Golovinomyces orontii is a species complex of powdery mildew fungi in the family Erysiphaceae. It is found around the world where it infects plants in various families. What was formerly thought to be a single species is likely to be a complex of multiple cryptic species, with Golovinomyces orontii sensu stricto infecting plants such as Misopates.

== Description ==
The fungus forms white mycelial growth on both sides of the leaves of its host. The leaves can sometimes be distorted, discoloured or even killed by the presence of the powdery mildew. Unlike most Erysiphaceae, Golovinomyces orontii has been considered not to be particularly host-specific, occurring on a wide range of taxa. However, it is more likely that what has been reported as a single species is actually multiple closely-related taxa.
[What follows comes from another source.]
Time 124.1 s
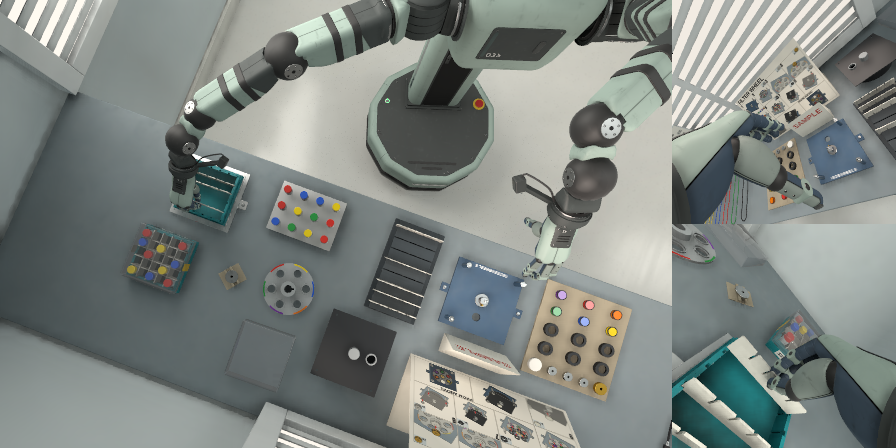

The type host of Golovinomyces orontii is Misopates. It can be found worldwide, wherever its host species are found.

== Taxonomy ==
Golovinomyces orontii was formally described by Castagne in 1851 with the basionym Erysiphe orontii. The species was transferred to the genus Golovinomyces by V.P. Heluta in 1988.

== Lifecycle ==
The lifecycle begins when a conidia lands on the surface of a host plant. The conidia then develop germ tubes, forming an appressorium, that later forms into haustoria. These haustoria are used to siphon nutrients needed for growth.

Golovinomyces orontii completes a full life cycle within a few days. The fungus produces new conidia asexually, which are easily dispersed to nearby susceptible plants. These conidia can initiate new infections, leading to the spread of the disease.

Chasmothecia are rarely formed on most hosts, but may form under unfavourable conditions. Chasmothecia are resistant structures that protect the sexual spores (ascospores) of the fungus. They can remain viable for extended periods and serve as a means of survival until conditions become favourable again.